The investigators hypothesized that abnormal tooth formation could be caused by genetic changes that might also increase the risk for cancer during childhood, adolescence, and young adulthood. They wanted to determine whether people with tooth agenesis were more likely to be diagnosed with cancer during this period.

Denmark has very good public health registries that allow researchers to perform quality population-based cohort studies on rare diseases.
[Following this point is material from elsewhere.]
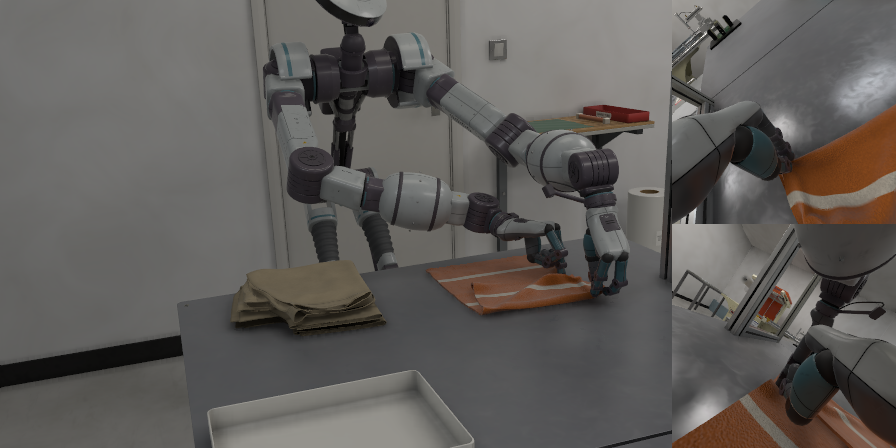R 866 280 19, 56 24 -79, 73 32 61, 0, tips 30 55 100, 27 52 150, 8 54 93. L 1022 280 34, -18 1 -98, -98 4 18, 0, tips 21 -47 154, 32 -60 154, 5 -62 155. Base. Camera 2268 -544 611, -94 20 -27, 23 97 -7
Using data from the Danish Medical Birth Register, the Danish Civil Registration Register, Danish National Patient Registry, the Danish Central Registry of Odontology, the Danish Cancer Registry, and the Danish Cytogenetic Central Register, the team of researchers found 70,288 (2.8%) people born between 1977-2018 had a diagnosis of tooth agenesis and 26,308 (1.1%) had a diagnosis of early-onset cancer. 778 individuals had co-occurrence of tooth agenesis and cancer. 

Statistical analysis showed that tooth agenesis was associated with many different types of cancer – acute myeloid leukemia, neuroblastoma, nephroblastoma, hepatoblastoma, and rhabdomyosarcoma – in children under 10. In adolescents and young adults (age 10-20 years), tooth agenesis was associated with higher risk of osteosarcoma. Among adults younger than 40, those with tooth agenesis had higher risk of carcinomas of the appendix, colon, rectum, and urinary bladder. The research team discussed how their findings support a genetic relationship between tooth agenesis and cancer, and obtaining genetic testing of individuals with tooth agenesis may improve cancer surveillance. Further genetic testing of people with tooth agenesis may also help develop future targeted cancer treatments.

This study is a good example of the benefits of comprehensive registries in a health system. We are proud that CLIC investigators are able to harness the power of registry-based studies to examine the factors associated with childhood cancers. Read the full article at the citation below. 

Article Title: Congenital Tooth Agenesis and Risk of Early-Onset Cancer 

Authors: Eiset SE, Schraw J, Sørensen GV, Gregersen PA, Rasmussen SA, Ramlau-Hansen CH, Lupo PJ, Hasle H.

Published In: JAMA Netw Open. 2024 Mar 4;7(3):e240365. doi:10.1001/jamanetworkopen.2024.0365. PMID: 38488796; PMCID: PMC10943407.